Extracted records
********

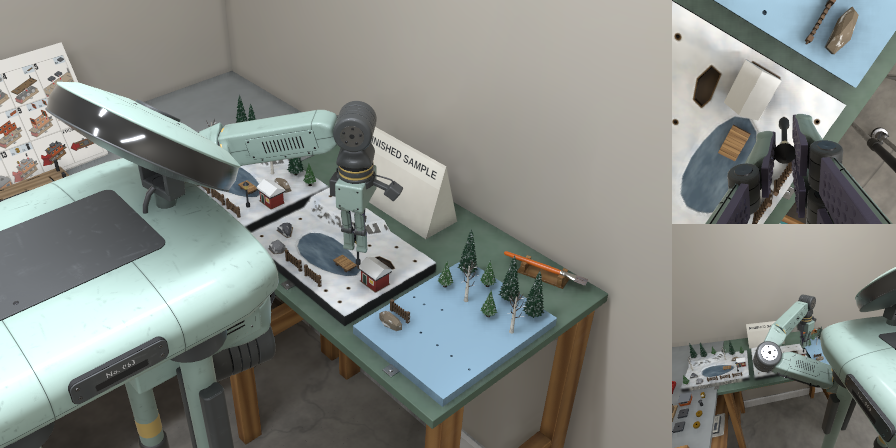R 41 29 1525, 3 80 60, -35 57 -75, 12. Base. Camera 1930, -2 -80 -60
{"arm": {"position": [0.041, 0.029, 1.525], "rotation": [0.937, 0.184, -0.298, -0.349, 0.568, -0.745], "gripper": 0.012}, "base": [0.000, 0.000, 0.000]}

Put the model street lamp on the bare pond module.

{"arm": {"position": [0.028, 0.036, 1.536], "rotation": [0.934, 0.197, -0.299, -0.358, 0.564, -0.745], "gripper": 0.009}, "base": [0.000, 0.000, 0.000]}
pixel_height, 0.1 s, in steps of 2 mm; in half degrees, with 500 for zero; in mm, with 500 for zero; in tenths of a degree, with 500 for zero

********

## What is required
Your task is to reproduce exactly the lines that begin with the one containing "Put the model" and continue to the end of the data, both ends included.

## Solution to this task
Put the model street lamp on the bare pond module.

{"arm": {"position": [0.028, 0.036, 1.536], "rotation": [0.934, 0.197, -0.299, -0.358, 0.564, -0.745], "gripper": 0.009}, "base": [0.000, 0.000, 0.000]}
pixel_height, 0.1 s, in steps of 2 mm; in half degrees, with 500 for zero; in mm, with 500 for zero; in tenths of a degree, with 500 for zero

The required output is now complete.